Nel settore di punta della locomotiva tedesca impensieriscono non di poco le ultime prestazioni di Cina e Giappone. La Cina, secondo gli ultimi dati della Cina Association of Automobile Manufacturers, ha strappato recentemente difatti al Giappone il rango di primo Paese esportatore di auto al mondo. Trainate dalla crescente domanda mondiale di auto elettriche, dove Pechino vanta uno sviluppo tecnologico impressionante, le vendite cinesi hanno registrato un balzo record.  Tuttavia la Cina sa che il suo dominio globale non può avvenire senza una migliore presenza nei mercati sviluppati, come: Europa, Stati Uniti, Giappone e Corea. Gli ultimi due Paesi però a differenza dell’UE, hanno mercati piuttosto protetti. E dato il braccio di ferro geopolitico e commerciale in corso con Washington, non resta che la fetta di mercato di settore dell’Europa. Presidiata attualmente dalla Germania.

Ex cancelliera tedesca Angela Merkel/ FOTO ANSA/ ARNO BURGI

L’arrivo di un sempre maggior numero di offerte di auto cinesi in Europa potrebbe da una parte far piacere ai consumatori, ma dall’altra diventerà un serio problema per i brand automobilistici locali. Soprattutto le case automobilistiche che offrono meno prodotti e che sono ancora in ritardo nella corsa all’elettrificazione, sarebbero le più esposte all’arrivo dei cinesi. Non sono pochi gli esperti a temere, in un eventuale accordo di pace commerciale fra Washington e Pechino, una tale “concessione”.  Il mercato europeo dell’auto come agnello sacrificale per la fame cinese.

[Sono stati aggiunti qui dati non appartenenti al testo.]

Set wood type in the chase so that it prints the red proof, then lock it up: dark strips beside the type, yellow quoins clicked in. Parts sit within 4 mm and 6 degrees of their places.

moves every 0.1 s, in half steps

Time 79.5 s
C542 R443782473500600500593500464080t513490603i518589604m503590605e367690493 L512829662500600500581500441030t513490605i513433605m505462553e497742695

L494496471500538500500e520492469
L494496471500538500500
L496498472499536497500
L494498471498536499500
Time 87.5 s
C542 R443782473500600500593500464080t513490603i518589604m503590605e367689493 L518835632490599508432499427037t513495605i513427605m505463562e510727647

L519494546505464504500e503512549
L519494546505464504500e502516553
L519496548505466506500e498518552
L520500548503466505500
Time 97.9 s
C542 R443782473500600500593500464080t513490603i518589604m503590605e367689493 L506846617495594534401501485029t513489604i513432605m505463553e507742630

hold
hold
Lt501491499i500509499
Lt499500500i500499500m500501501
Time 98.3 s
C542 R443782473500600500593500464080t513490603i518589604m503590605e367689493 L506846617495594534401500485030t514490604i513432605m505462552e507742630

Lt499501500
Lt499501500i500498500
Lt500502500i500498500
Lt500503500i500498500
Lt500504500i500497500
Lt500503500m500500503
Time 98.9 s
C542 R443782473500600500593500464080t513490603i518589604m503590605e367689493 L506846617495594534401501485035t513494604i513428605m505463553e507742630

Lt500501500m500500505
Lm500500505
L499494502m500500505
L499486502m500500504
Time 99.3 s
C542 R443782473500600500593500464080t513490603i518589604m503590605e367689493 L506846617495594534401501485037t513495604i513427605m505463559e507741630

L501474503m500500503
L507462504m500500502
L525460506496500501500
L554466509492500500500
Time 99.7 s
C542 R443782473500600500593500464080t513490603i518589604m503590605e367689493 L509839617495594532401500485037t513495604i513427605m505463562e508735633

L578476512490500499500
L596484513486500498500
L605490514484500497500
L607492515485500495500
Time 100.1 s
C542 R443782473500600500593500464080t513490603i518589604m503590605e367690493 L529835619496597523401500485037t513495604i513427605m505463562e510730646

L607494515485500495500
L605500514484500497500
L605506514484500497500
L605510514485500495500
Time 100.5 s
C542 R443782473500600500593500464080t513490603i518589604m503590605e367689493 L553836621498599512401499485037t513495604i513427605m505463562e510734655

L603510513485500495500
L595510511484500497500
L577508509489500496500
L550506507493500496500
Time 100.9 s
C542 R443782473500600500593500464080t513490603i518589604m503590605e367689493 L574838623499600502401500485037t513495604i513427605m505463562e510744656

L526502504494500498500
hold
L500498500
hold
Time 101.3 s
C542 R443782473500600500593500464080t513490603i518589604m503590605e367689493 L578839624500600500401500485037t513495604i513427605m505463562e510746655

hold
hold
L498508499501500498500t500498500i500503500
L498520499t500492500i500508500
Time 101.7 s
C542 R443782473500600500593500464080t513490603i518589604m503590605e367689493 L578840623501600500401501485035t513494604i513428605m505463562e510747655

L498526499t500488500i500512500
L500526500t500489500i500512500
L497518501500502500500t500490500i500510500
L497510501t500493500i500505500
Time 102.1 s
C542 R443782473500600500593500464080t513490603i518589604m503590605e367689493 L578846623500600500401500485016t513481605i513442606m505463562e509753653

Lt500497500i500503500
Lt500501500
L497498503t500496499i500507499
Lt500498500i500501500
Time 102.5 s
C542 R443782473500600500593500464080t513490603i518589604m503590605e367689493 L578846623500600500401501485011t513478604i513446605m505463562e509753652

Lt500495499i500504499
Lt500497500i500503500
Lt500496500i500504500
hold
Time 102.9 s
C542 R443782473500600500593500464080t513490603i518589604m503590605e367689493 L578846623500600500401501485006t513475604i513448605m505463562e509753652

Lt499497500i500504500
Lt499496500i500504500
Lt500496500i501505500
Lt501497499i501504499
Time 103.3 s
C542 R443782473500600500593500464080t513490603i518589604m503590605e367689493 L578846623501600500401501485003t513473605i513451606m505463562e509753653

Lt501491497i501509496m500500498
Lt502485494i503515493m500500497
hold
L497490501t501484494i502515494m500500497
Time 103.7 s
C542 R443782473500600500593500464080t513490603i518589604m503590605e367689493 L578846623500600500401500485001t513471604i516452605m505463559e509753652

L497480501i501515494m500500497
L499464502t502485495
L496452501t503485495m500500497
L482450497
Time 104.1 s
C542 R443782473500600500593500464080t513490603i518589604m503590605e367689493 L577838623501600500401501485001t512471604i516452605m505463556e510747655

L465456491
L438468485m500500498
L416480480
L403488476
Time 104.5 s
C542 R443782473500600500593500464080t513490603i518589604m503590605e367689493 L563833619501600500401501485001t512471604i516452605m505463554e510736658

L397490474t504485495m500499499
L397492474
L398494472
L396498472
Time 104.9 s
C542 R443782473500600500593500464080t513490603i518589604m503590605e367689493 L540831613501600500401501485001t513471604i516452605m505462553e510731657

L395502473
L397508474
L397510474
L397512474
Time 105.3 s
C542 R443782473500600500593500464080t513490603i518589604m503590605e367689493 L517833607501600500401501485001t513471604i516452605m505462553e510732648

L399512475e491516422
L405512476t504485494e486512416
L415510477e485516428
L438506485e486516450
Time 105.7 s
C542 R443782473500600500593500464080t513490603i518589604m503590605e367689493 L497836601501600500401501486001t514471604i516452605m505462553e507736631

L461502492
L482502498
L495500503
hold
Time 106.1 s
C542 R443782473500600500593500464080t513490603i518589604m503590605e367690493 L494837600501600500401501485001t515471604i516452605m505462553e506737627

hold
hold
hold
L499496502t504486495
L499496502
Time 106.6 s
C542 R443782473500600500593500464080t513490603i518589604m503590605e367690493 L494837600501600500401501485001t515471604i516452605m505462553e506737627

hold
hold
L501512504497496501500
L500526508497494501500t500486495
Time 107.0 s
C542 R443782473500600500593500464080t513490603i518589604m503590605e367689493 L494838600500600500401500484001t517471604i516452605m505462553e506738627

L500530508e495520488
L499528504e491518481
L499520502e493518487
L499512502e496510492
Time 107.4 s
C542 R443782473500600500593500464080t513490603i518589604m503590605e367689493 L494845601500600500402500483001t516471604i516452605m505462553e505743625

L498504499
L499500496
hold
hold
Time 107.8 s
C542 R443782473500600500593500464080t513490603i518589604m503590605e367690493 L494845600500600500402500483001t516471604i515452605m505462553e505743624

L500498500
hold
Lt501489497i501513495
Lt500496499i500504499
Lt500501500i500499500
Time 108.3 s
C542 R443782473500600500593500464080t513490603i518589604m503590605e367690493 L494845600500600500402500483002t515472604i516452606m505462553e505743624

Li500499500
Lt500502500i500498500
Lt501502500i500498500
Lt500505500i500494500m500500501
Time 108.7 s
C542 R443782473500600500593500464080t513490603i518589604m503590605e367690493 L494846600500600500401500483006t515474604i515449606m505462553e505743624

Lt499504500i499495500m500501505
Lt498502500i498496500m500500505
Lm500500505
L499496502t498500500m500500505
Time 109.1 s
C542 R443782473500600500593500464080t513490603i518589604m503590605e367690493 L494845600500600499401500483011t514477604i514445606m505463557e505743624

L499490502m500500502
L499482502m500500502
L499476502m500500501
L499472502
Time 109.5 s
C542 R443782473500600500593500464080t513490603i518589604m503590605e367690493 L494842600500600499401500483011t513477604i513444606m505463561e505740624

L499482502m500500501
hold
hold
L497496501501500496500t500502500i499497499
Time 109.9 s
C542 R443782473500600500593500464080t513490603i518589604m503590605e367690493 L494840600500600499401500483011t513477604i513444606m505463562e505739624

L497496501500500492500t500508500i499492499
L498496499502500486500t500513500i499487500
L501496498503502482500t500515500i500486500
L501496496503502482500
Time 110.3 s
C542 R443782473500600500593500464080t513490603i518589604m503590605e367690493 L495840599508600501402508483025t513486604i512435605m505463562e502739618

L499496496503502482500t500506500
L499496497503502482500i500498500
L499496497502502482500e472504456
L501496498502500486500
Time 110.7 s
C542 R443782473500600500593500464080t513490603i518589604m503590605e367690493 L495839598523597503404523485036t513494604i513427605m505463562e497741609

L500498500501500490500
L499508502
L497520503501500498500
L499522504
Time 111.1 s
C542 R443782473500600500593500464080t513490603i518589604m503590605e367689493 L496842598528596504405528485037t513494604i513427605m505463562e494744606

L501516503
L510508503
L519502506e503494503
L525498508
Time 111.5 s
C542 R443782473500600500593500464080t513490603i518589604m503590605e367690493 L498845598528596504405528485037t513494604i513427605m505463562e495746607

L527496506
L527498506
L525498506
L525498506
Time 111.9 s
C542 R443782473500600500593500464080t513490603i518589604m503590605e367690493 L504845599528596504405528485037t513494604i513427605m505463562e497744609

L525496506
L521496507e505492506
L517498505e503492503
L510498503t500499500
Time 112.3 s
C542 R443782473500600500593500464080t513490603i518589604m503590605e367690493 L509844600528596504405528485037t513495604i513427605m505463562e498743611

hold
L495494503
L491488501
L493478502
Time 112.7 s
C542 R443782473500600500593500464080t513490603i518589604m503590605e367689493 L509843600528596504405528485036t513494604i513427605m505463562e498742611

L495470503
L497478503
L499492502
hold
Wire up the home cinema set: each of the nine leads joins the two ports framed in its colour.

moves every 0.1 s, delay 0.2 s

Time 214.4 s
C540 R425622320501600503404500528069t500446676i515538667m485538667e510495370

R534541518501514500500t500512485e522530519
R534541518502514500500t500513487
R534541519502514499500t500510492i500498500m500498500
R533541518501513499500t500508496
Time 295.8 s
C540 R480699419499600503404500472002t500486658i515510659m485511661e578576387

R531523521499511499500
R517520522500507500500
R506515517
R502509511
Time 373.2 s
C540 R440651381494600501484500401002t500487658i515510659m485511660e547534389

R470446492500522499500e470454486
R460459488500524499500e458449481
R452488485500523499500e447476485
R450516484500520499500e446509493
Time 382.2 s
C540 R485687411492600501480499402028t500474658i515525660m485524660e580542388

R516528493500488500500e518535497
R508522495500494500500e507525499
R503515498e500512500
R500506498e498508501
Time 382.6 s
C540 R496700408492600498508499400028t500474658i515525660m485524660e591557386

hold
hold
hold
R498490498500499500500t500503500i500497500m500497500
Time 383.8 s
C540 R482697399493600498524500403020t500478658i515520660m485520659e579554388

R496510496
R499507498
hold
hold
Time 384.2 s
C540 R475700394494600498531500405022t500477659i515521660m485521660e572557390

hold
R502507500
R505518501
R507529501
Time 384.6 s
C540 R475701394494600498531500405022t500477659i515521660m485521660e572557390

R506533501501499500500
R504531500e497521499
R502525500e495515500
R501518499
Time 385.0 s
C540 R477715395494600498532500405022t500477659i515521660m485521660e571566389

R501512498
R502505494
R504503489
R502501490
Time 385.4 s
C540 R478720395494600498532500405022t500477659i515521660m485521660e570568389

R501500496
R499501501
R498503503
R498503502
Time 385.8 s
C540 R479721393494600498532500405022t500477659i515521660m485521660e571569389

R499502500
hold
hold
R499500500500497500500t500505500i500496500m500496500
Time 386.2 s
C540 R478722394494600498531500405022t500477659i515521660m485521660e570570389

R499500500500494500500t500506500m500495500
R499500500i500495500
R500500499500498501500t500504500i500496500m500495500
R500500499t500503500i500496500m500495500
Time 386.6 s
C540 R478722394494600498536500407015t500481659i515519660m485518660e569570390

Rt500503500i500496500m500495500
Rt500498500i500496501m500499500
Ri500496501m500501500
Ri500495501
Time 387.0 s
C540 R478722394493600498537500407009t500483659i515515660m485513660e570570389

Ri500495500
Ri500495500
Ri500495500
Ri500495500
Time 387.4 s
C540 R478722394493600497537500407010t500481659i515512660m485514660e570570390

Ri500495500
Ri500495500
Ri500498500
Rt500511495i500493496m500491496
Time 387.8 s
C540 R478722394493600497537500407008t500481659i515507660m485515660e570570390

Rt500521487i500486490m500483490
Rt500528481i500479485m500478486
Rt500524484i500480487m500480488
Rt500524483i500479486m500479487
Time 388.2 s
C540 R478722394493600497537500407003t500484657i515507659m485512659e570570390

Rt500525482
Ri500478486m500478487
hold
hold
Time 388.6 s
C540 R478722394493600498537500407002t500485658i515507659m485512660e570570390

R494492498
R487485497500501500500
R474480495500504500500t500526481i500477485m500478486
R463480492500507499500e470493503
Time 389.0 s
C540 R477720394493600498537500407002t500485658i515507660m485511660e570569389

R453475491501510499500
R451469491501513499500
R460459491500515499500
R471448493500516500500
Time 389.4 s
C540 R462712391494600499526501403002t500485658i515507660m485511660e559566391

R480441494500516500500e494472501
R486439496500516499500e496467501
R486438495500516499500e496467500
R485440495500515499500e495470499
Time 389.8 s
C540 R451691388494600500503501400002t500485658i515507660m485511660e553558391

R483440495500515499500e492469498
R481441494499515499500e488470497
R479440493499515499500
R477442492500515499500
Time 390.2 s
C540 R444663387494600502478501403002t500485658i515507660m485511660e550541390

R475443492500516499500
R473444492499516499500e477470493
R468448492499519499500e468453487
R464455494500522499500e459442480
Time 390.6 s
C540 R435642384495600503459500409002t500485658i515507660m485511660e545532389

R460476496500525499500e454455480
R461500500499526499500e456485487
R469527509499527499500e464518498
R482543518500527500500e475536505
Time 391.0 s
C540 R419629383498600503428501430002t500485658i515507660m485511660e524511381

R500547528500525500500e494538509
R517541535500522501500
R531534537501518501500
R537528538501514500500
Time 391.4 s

Dopotutto l’entrata del Dragone nel WTO fu una decisione presa a tavolino dell’amministrazione statunitense. L’abbraccio con la Cina è stato utile ai tempi anche alla Germania. Che vede nel Dragone uno dei Paesi più importanti per l’export del proprio settore manifatturiero. Il più grande d’Europa. Difatti anche il rallentamento dell’economia cinese, è una delle concause del trend negativo del PIL tedesco. 

Il disfacimento del “piano Merkel” e il diktat di Washington

L’economia tedesca si trova dunque ora ad un importante bivio, e alla disperata ricerca di nuovi mercati emergenti che diano linfa vitale al proprio settore manifatturiero. Il più grande d’Europa. Il “piano Merkel” di una Russia sempre più vicina all’Europa, che rifornisca il vecchio continente di energia a basso costo.  E di un dialogo privilegiato fra Cina e UE, è  andato in fumo con lo scoppio della Guerra in Ucraina. L’ultima volta nella storia che la Germania ha riscontrato questa convergenza economica l’Europa intera è sprofondata nella Seconda Guerra Mondiale. Per scoraggiare scenari apocalittici restano solo quelle soluzioni europee che proteggano da una parte e incentivino dall’altra lo sviluppo economico dell’eurozona.